She escaped to Georgia to discover 'where I began and my career ended', which took two years. And on her return to the business, she picked parts with mixed success - 'lessons were learnt, agents were fired' - but she has worked steadily for 15 years and emerged a model of confidence, self-respect and sanity. (Which does for the remaining theories about child stars.) 'You can't get work without working,' she explains, breezily, 'and if they knew what made hits they would make more of them! It's a crapshoot. That's my bumper sticker about the whole thing.'

In acting terms Lane is wise beyond her 36 years (another Lane bumper sticker: 'It's not the model, it's the mileage'), but she has none of the typical anxieties that accompany the advance in age. In fact, she's so refreshingly comfortable in her skin that when asked what she would change about her looks if she could, she doesn't umm and ahh about 'my nose' or anything so cosmetic. 'I wish I could always look like I've just finished a really good laugh,' she says.

She is also defiantly anti-fabulous, at best bemused by the celebrity circus of which she was once a part.

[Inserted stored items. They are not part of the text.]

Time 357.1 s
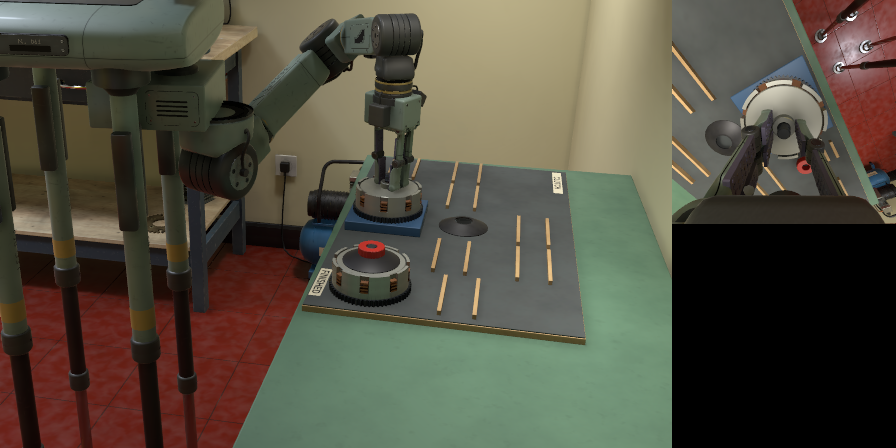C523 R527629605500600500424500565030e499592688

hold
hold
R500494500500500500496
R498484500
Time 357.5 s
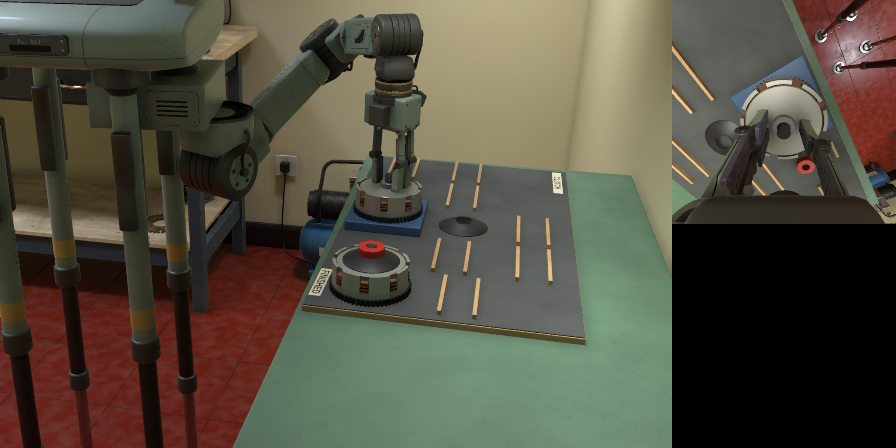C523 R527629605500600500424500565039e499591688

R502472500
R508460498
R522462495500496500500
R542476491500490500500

As almost an affront to the mythmakers of Hollywood, for example, she deliberately missed the Oscars this year. 'I had gowns hanging, jewellery ready, and I just opted out,' she says, beaming. 'It's an attitude I enjoy thoroughly. I didn't feel like "putting it on", so I wore my house slippers and went to my girlfriend's house. You know, I've done very well without celebrity for a very long time and I think I'm a different animal for it.'

If she doesn't want Oscar tickets, doesn't she want a man in her life? She dated Jon Bon Jovi and Matt Dillon during the 80s, and was married to Lambert until 1996 - a man that she has described as 'the complete opposite of someone who could give me what I needed'. But since then she has remained resolutely single.

'I don't want a relationship. It's far too complex with a child,' she says. 'There's an innocence there and an image of myself in her eyes to protect, so I'm not going to fumble around in my own emotional life. Besides, relationships don't fit in with your life. You're consumed by them and your priorities change.' For the time being, then, Lane's life happily revolves around her only child, Eleanor.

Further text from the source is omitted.